I promise to screw up, probably a lot. Just like you, I'm only human and the one thing you can count on with humans, is that they all make mistakes. I promise to remember that you're only human too when you make mistakes. I promise to get angry for stupid shit but I also promise to calm down and apologize when I'm at fault. I promise to try and raise you to the best of my ability. I promise to teach you to do your own laundry and clean your own room because when you're an adult you will thank me for instilling independence. I promise to help you with your homework until it's too difficult for me to figure out. Then, I'll promise to make Daddy help you with it :)

I promise that when you're older and meet someone and fall in love, to be supportive of your relationships regardless if you choose someone unemployed and covered in tattoos. As much as those relationships will worry me and upset me, the thought of you not having support will hurt way worse. And I promise to be there silently while you mourn the loss of those relationships.

When you have children of your own, I promise to be there for you when you're pregnant and scared (or excited!). I promise to be there to help you with your children. I promise to stay close to you so that if you need me in the middle of the night I can rush right over. I promise to love and care for your children as I did with you (or better!).

Always remember your older siblings will be your best bet into guiding you through childhood with two crazy parents. Joli will teach you how to do your own makeup when you're way too young to learn. Jamesy will teach you the best lies to tell when you're in trouble. But they will help you when you need it. They will take you and your friends places you shouldn't be going and help you sneak in and out of the house. They will also teach you how to fold towels and take out the trash.

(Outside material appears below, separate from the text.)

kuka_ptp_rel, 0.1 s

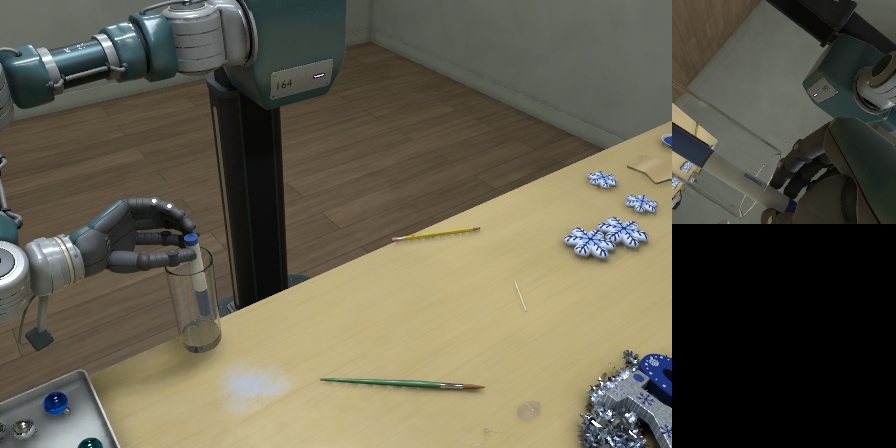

Above all, I promise there will be times when you "hate" me but I will buck up and keep positive because I know there will be a time when you're sorry you said those words and will love me again. There will be screaming fits and tantrums and doors slammed in my face but you will always ALWAYS be my little girl and I will always forgive you and love you no matter what happens. And I hope that you will always forgive me and love me regardless of the mistakes that I will make along the way.

Most of all.....I promise NOT to say "I told you so".....to your face.